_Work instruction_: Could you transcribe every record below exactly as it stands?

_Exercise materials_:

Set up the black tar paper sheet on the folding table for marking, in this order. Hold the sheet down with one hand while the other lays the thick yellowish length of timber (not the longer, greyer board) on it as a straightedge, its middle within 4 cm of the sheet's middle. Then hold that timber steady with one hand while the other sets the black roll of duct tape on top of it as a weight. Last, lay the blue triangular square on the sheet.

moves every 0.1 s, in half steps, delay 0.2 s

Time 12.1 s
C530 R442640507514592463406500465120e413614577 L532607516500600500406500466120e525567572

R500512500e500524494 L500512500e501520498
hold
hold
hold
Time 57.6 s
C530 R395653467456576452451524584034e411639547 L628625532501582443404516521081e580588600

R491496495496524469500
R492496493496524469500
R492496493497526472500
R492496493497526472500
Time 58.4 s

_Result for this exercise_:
Set up the black tar paper sheet on the folding table for marking, in this order. Hold the sheet down with one hand while the other lays the thick yellowish length of timber (not the longer, greyer board) on it as a straightedge, its middle within 4 cm of the sheet's middle. Then hold that timber steady with one hand while the other sets the black roll of duct tape on top of it as a weight. Last, lay the blue triangular square on the sheet.

moves every 0.1 s, in half steps, delay 0.2 s

Time 12.1 s
C530 R442640507514592463406500465120e413614577 L532607516500600500406500466120e525567572

R500512500e500524494 L500512500e501520498
hold
hold
hold
Time 57.6 s
C530 R395653467456576452451524584034e411639547 L628625532501582443404516521081e580588600

R491496495496524469500
R492496493496524469500
R492496493497526472500
R492496493497526472500
Time 58.4 s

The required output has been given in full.